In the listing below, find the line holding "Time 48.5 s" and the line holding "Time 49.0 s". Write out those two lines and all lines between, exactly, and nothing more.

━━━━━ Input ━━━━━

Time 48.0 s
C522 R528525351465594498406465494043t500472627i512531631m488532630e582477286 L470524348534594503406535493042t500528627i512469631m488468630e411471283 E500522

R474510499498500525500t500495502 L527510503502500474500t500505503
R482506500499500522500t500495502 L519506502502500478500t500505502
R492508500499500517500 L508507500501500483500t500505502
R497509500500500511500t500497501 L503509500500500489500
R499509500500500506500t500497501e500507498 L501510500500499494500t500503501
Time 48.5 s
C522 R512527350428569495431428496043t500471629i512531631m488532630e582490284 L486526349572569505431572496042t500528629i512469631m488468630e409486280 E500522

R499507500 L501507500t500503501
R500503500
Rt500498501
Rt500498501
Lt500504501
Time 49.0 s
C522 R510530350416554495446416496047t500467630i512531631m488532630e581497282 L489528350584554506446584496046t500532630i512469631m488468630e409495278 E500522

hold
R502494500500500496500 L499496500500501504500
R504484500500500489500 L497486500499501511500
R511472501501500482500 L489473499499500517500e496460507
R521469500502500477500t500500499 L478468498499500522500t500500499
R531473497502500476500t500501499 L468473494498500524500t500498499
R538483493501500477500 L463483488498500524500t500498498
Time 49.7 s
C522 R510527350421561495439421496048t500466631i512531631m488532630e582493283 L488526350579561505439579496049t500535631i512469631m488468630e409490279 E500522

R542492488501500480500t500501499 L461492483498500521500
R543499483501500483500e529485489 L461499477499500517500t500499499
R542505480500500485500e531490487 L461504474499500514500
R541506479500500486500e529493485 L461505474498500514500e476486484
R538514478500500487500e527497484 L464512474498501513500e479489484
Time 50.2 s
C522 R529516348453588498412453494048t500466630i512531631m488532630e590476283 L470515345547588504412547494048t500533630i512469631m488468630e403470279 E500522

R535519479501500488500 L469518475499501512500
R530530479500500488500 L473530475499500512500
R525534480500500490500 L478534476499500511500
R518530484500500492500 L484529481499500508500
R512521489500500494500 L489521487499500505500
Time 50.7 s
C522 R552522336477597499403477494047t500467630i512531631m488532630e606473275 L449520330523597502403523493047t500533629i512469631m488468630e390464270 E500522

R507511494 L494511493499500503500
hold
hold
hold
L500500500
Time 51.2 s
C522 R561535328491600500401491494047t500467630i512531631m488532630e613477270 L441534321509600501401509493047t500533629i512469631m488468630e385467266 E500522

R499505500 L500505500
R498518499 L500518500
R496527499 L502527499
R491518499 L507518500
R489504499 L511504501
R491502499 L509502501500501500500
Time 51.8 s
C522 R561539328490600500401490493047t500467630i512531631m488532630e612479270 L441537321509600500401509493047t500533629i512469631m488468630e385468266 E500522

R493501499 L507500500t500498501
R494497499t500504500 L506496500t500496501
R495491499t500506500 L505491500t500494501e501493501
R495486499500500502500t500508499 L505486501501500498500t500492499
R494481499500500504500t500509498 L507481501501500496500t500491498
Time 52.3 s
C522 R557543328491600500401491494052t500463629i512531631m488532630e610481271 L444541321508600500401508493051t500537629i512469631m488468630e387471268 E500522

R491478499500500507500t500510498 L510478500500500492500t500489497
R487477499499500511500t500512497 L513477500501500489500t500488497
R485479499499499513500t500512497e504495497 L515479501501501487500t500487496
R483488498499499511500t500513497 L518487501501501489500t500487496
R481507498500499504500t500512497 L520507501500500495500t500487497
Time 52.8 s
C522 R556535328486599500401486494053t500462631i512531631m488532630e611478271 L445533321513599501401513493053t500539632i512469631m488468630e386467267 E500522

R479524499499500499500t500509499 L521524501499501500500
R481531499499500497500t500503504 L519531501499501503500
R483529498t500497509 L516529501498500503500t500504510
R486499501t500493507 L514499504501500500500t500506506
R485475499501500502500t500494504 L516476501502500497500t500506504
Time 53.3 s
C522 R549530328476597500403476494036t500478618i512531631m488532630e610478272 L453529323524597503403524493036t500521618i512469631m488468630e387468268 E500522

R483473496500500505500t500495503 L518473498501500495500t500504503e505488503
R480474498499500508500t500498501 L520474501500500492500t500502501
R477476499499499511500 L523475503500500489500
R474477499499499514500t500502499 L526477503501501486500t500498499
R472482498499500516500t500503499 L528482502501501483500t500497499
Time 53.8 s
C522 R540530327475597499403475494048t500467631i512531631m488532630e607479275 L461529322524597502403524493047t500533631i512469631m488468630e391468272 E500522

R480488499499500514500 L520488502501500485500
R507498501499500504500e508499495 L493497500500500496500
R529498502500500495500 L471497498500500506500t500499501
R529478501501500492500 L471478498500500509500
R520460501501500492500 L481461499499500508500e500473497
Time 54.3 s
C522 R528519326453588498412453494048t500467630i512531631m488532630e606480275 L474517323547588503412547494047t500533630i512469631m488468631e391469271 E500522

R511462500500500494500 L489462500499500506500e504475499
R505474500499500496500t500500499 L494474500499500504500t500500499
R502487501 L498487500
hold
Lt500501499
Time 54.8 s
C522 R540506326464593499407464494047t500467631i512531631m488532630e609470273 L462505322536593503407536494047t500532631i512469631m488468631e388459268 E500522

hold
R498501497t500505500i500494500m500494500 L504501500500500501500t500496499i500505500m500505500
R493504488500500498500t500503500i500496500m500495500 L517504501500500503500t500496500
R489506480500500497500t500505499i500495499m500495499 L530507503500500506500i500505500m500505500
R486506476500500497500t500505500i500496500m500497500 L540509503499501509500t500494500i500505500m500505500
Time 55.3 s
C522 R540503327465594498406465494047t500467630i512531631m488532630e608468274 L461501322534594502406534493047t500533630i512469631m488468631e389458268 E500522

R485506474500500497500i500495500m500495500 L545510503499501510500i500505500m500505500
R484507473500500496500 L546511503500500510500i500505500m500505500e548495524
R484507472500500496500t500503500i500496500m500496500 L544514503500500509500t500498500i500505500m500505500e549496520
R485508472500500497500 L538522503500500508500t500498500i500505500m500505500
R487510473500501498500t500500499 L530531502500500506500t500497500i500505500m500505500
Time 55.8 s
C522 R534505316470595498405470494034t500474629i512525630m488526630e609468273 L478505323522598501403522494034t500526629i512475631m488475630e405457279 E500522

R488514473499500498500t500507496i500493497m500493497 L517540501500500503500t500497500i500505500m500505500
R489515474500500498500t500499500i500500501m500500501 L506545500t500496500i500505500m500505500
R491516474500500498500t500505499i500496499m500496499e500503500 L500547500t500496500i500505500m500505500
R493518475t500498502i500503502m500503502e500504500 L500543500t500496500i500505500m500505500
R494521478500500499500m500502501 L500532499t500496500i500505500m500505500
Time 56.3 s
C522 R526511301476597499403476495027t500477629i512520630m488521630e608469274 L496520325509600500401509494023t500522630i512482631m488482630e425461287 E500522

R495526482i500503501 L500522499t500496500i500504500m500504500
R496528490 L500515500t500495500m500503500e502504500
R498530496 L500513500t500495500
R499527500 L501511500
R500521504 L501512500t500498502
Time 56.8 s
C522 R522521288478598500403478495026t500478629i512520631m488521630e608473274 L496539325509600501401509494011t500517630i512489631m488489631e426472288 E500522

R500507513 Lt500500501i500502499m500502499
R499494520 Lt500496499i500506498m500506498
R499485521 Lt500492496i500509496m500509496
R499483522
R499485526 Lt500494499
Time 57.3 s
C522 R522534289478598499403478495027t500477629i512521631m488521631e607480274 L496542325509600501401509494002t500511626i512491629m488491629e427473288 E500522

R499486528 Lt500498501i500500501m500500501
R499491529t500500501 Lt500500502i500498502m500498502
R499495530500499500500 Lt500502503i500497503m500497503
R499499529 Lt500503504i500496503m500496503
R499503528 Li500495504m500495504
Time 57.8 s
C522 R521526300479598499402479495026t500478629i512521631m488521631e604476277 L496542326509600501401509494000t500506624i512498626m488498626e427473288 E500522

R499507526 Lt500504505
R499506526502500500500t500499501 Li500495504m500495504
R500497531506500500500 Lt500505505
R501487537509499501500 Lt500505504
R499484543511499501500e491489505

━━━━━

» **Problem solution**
Time 48.5 s
C522 R512527350428569495431428496043t500471629i512531631m488532630e582490284 L486526349572569505431572496042t500528629i512469631m488468630e409486280 E500522

R499507500 L501507500t500503501
R500503500
Rt500498501
Rt500498501
Lt500504501
Time 49.0 s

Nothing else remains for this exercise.